As the modern workplace undergoes radical shifts, employees are reexamining their work habits, both big and small. Many of us have realized that we need a much greater work-life balance. 

 Especially because so many of us are choosing to work from home at least part of the time, it’s important that we create and maintain healthy boundaries around work — so that we can deliver our best results and still have plenty of time left over to live the rest of our lives. 

Ideally, we wouldn’t have to speak up about our boundaries at all. We’d simply set our work hours and stick to them, without anyone infringing upon our schedules or our priorities. This is not the case for most of us. When it comes to human relationships, healthy boundaries are a necessary part of co-existing, and co-working, together. 

Some of my clients, especially those who fear confrontation or conflict, are afraid to verbalize their boundaries for fear of offending anyone or creating conflict that might get out of control. But if we can learn to articulate our boundaries gracefully, and stick to them, we can enjoy the great benefits that they bring to our work and our peace of mind.

Setting good boundaries with coworkers is a good place to start. Each of us is hired to do a specific role, with particular duties. Ideally, these are spelled out clearly from the get-go, so that there is no mistake about who handles what (and make sure to ask for clarity when you’re starting a new role!). 
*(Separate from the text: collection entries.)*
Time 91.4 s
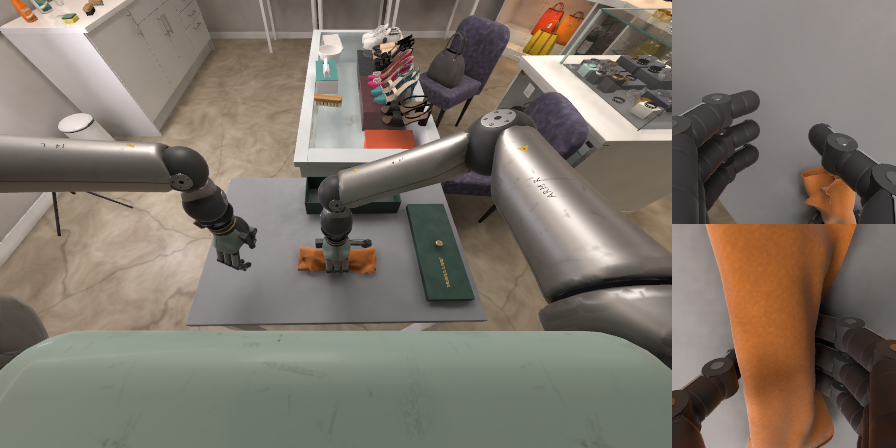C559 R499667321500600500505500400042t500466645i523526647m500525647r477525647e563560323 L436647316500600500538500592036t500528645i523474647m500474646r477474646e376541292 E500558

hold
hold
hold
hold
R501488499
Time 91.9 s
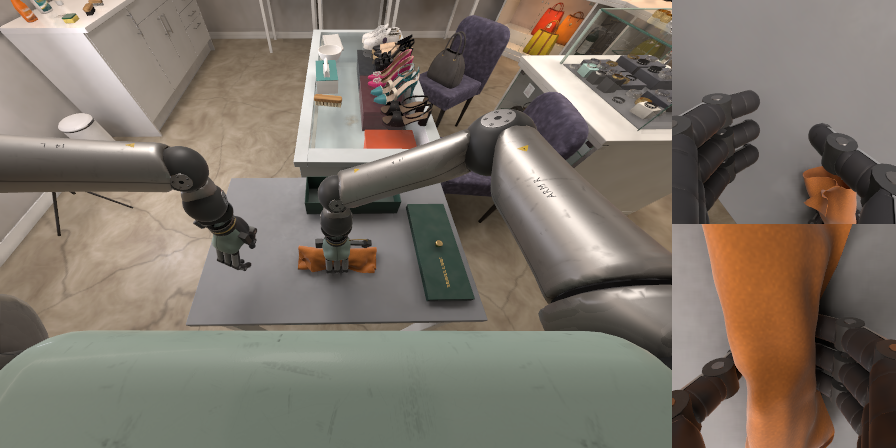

While it’s natural for there to be some slight blurring of these lines as we work together with others, especially on shared tasks that may demand our particular skillset take the lead, it’s crucial that you don’t take on more than you can actually handle. Overload is a direct route to burnout and you won’t be helping anyone, especially yourself, if you crash and burn. That’s where healthy work boundaries come in. 

Here are three phrases to help you set healthy work boundaries with coworkers.

1. “The best way I can contribute is to stay focused on the tasks I’m currently working on.”

This might be the hardest to say, but it’s the most important one to have in your repertoire. Nothing works better for fending off a huge dump of work that could burn you out. Reminding the person that you already have a sizable task (or tasks), and that you must stay focused in order to accomplish it, can convey that you are heavily invested in the project and its outcome. This is different from giving someone the quick brush-off with no explanation, which can make you seem selfish, or even lazy. Especially if the work you produce is typically high-quality and appreciated, this one might also make your coworker think twice about bothering you again with a giant extra workload, for fear of distracting you from the crucial piece you bring to the project. 

2. “I don’t think I’m the best fit for this task. I recommend checking with _______ who knows a lot more about it.”

If you already know that your workload is too heavy to onboard the new skill set that a particular task requires, pass it along to someone who can handle it, such as someone who is already well-versed in those skills. Running to catch up on what is required to even start the task is not a good strategy for producing your best work without burning out. There’s no shame in passing the buck, as long as you pass it to a good candidate who fits the bill (and as long as your own work is high-quality so that you can justify shifting the load). The person who lands the extra task may even thank you for sending it their way, as it gives them an opportunity to shine. But even if they don’t you can certainly volunteer to help them out with something else when the time comes.

3. “That isn’t my concern right now. I know you can get the job done, and I believe in you.”

There are times when it’s completely appropriate to jump in and help out on a project that is not actually yours, especially if the person asking for your help has an emergency and has covered you in a similar way in the past. This is not for those people. This is for the coworker who is hopeless with time management and actively seeks to make others take on their slack. The best way to fend off their attack is to send them on their way with a firm “no” and a blessing. Who knows, they might appreciate your faith in them so much that they actually try to live up to it!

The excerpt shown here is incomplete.